Gui Patin est né en 1602 à Hodenc-en-Bray (Oise). Il étudie la médecine à Paris et se lie d'amitié avec Gabriel Naudé (médecin passionné pour les livres et les connaissances), mais aussi de Gassendi, de Montmort, de Bochart et de Vossius..
Obstination dans la tradition
Gui Patin vécut à une époque au cours de laquelle on vit des esprits - souvent brillants d'ailleurs - se retrancher, contre toute évidence, derrière le rempart des vieux dogmes et défendre farouchement par tous les moyens, dont la mauvaise foi n'était pas exclue, des notions périmées.

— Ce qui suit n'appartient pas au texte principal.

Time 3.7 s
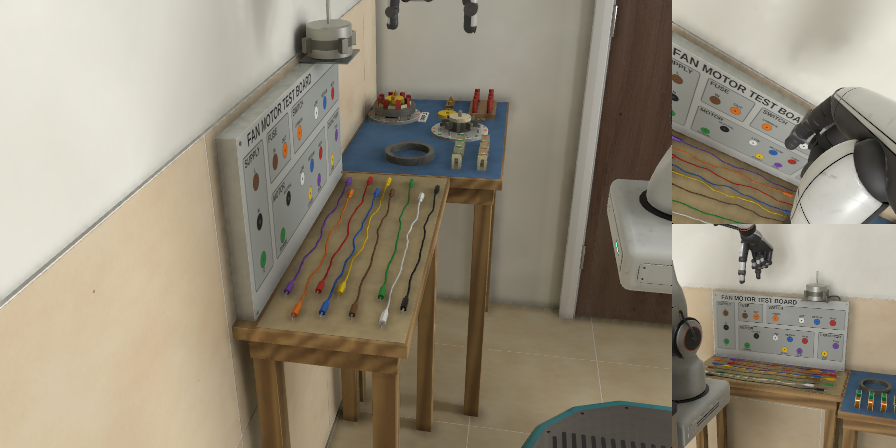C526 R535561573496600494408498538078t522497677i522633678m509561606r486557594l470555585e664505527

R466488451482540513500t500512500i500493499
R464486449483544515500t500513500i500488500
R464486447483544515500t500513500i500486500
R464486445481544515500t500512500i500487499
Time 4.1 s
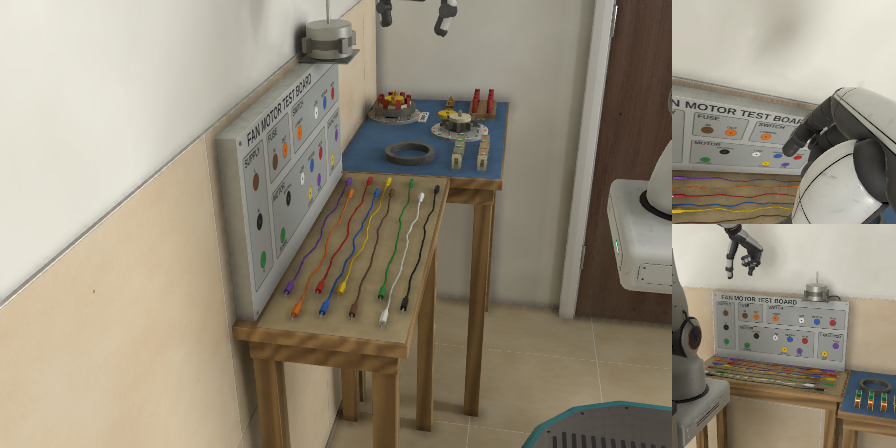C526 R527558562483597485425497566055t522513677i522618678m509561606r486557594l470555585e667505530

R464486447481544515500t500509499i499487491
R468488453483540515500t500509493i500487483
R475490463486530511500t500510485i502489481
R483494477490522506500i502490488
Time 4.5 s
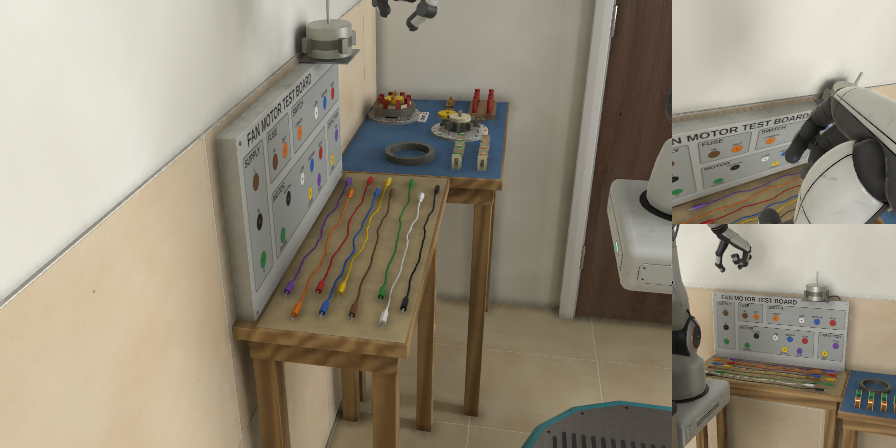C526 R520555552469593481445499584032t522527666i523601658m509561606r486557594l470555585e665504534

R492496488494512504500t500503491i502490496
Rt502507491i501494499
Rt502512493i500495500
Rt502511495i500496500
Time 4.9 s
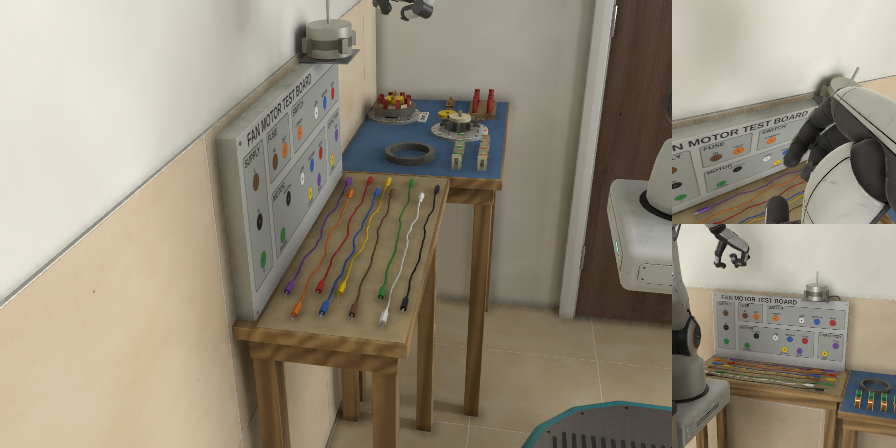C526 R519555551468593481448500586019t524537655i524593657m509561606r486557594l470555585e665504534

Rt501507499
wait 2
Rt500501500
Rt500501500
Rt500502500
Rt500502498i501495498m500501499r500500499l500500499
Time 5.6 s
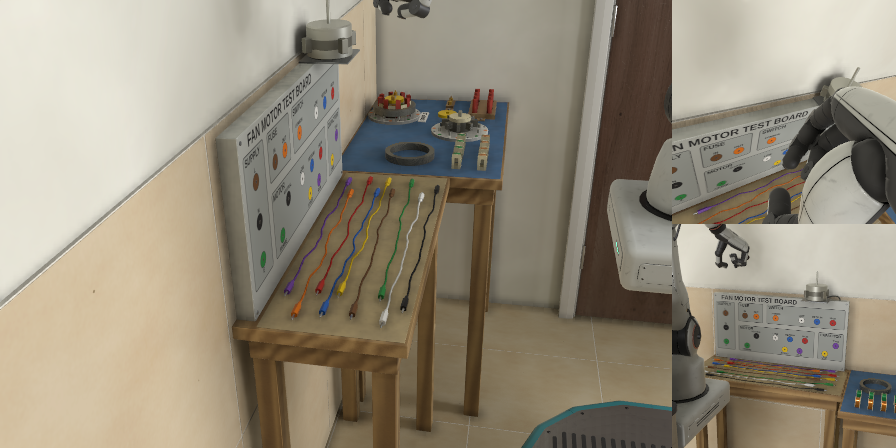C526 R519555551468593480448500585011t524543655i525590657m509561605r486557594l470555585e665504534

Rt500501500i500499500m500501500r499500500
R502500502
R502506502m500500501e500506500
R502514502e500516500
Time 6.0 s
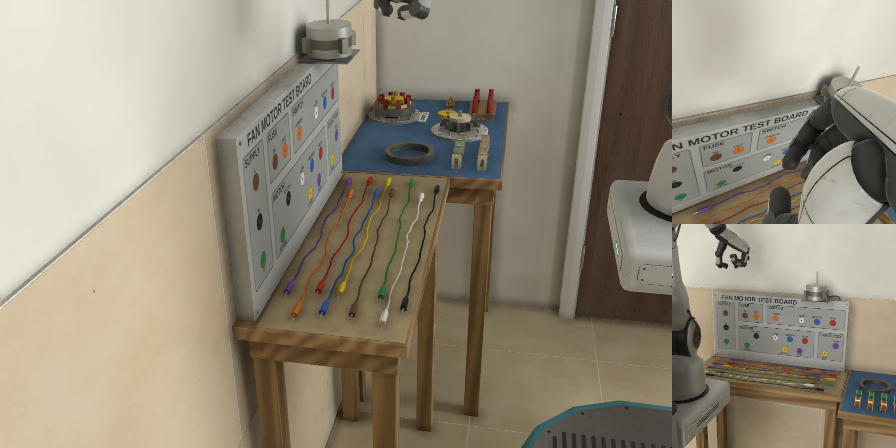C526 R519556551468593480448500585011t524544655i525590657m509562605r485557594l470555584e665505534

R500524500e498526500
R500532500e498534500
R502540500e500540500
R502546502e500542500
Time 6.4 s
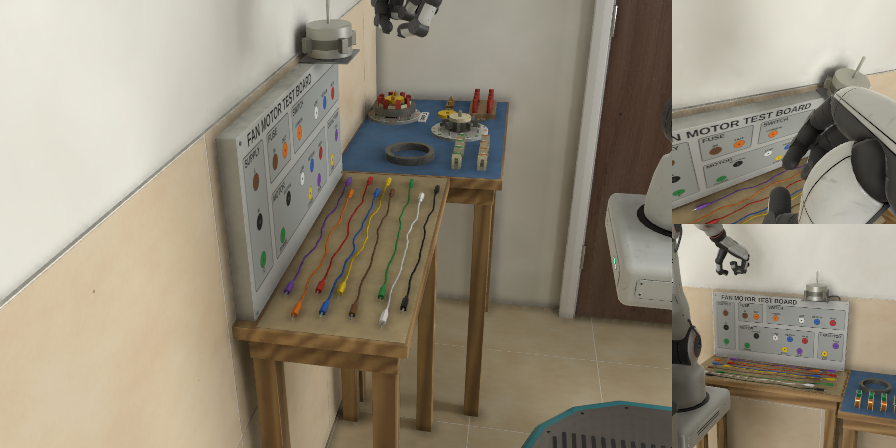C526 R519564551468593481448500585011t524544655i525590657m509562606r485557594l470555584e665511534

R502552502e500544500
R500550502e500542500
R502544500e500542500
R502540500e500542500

Le fait a été commun à la plupart des pays d'Europe. Entrainés dans le vaste mouvement de la Réforme, l'Angleterre, la Hollande, le Danemark, la Suisse, l'Allemagne, témoignèrent toutefois moins d'hostilité à l'égard des orientations médicales nouvelles que l'Espagne, l'Italie et surtout la France. Bordeu disait de la Faculté de Paris au milieu du XVIIe siècle : "Ce n'est point un endroit où l'on apprend; il faut avoir fait ses provisions avant d'arriver; c'est là qu'on se polit et qu'on acquiert cet air de suffisance et d'impertinence même, qui est nécessaire." C'est dire l'état d'esprit qui y règnait. Le rayonnement admirable qu'elle a connu par la suite à l'avant-garde du progrès médical a depuis longtemps effacé le souvenir de cette période peu glorieuse que l'on se doit de reconnaître.
A côté du "très-docte, très-expert et très-illustre Riolan, Prince des anatomistes", Gui Patin fut un des représentants les plus marquants de cette tendance parisienne. Doué d'une grande vivacité d'esprit, critique incisif et souvent médisant, prolixe par la parole et par la plume, il a laissé moins d'ouvrages que de Lettres. Apprécié pour ses bons mots, il fréquente les demeures nobles.

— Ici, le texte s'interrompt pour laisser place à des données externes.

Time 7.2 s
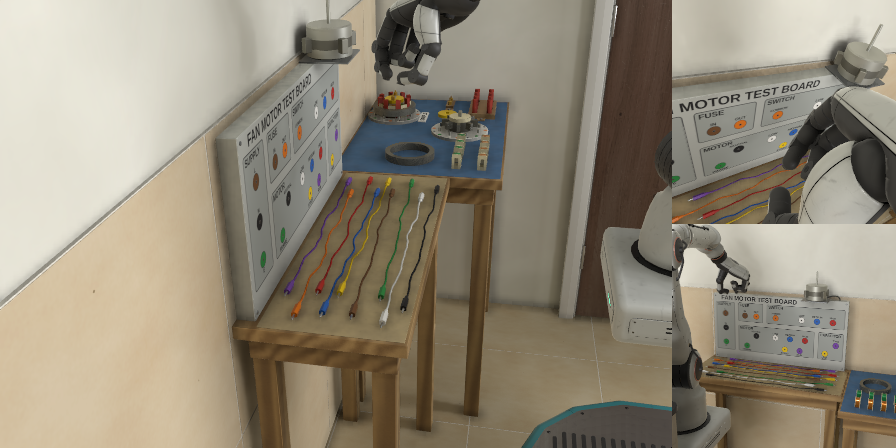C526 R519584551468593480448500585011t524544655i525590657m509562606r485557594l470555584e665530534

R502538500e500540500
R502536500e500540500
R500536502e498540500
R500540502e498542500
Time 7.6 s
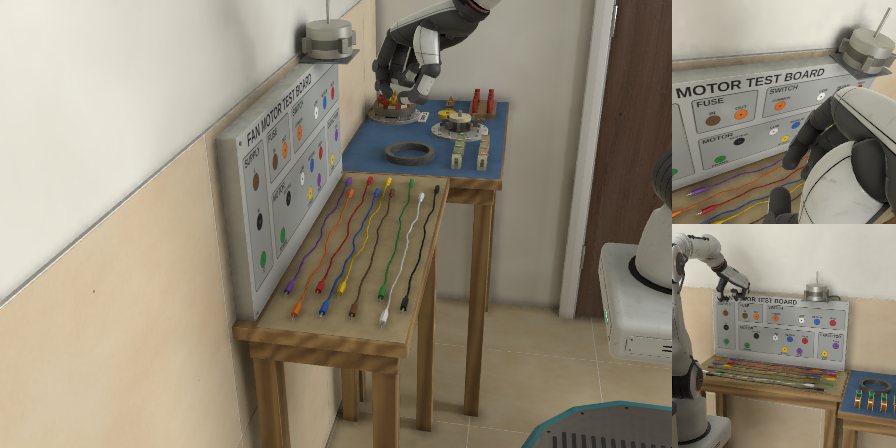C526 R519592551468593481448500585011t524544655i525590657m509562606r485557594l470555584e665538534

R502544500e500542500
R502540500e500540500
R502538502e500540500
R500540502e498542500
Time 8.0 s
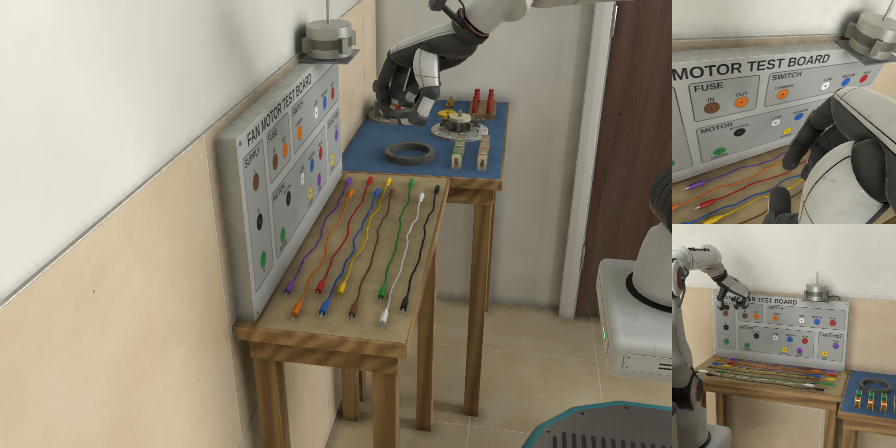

Gui Patin est élu Doyen de la Faculté de médecine de Paris (1650-1652). L'apogée de sa carrière fut cependant atteinte avec sa nomination comme professeur au Collège royal à la chaire de botanique, de pharmacie et d'anatomie en 1654, en succession de son maître et ami, l'anatomiste Jean Riolan.
Sa correspondance dressée à son proche ami, le médecin lyonnais Charles Spon, donnent un intéressant tableau de la vie médicale à Paris et de la Faculté de médecine dont Guy Patin était alors le doyen en exercice, et fournit de multiples renseignements sur le milieu éditorial de Paris et de la province.

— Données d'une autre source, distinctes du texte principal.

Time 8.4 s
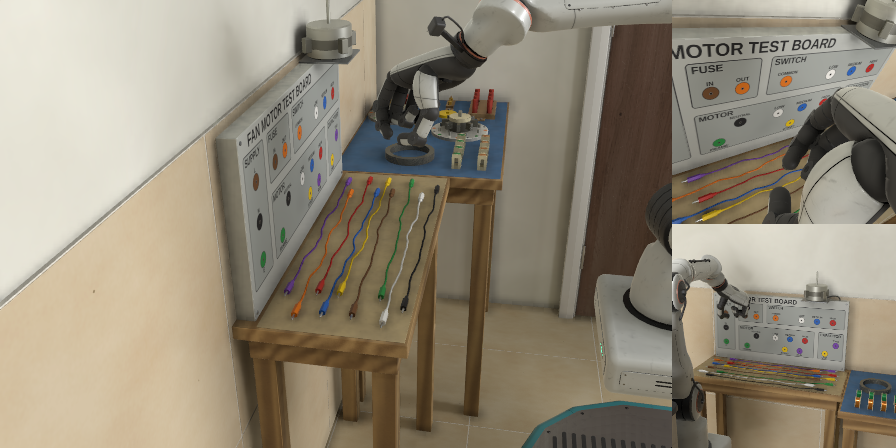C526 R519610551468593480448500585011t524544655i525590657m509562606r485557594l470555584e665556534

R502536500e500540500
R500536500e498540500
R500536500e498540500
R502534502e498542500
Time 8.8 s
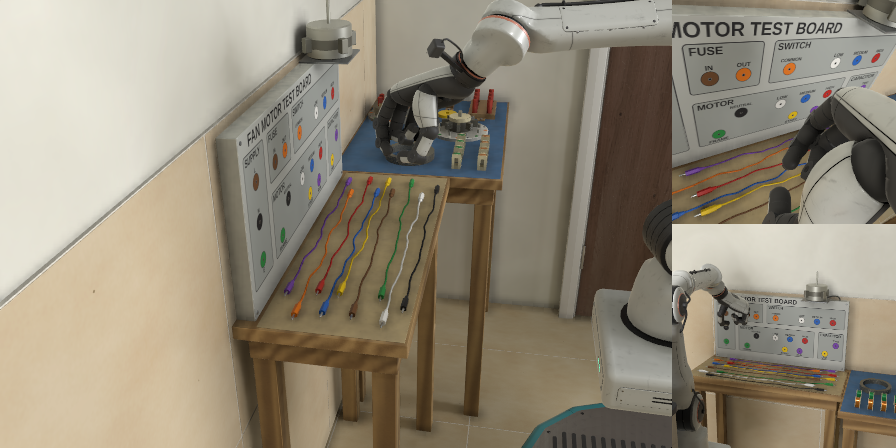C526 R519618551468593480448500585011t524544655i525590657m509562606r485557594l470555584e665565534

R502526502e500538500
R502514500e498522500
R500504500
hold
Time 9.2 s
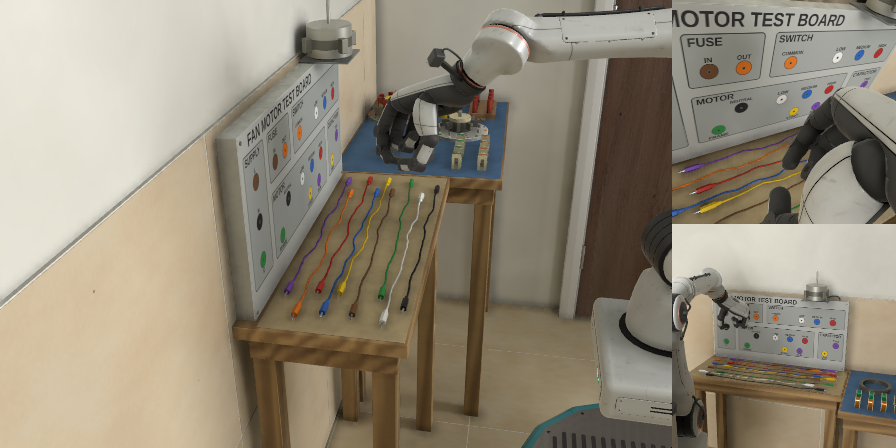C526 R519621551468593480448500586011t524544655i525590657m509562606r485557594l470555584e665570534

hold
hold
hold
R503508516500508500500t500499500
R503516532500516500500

Hostilité à la théorie de Harvey et à Pecquet
Le XVIIe siècle fut riche en découvertes médicales, notamment dans le domaine anatomique : la découverte de la circulation du sang par Harvey en 1628 et celle du réservoir du chyle par Pecquet en 1647. la Faculté de Paris dénonça ce qu'elle considérait comme des arguties ; encore une fois, Guy Patin, l'un de ses plus illustres représentants à l'époque, fut taxé de conservatisme parce qu'il les refusa. Il ne paraît pas en fait avoir été assez au courant de ces découvertes scientifiques pour les juger. Certes, il semble les condamner, par respect pour la doctrine hippocratique et galénique enseignée à la Faculté, mais sans doute aussi parce que ces découvertes péchaient encore par quelques erreurs.
En 1628, Harvey avait publié à Francfort son ouvrage dans lequel il explique en dix sept chapitres son interprétation de ses constatations expérimentales et anatomiques et donne un compte rendu précis du fonctionnement de la grande circulation. Patin paraît s'en être remis à l'avis de son maître Jean Riolan, versé en anatomie et décidément opposé à Harvey et Pecquet, traite Harvey de "circulateur", jouant ainsi sur le sens du mot latin "circulator" qui signifie "charlatan.".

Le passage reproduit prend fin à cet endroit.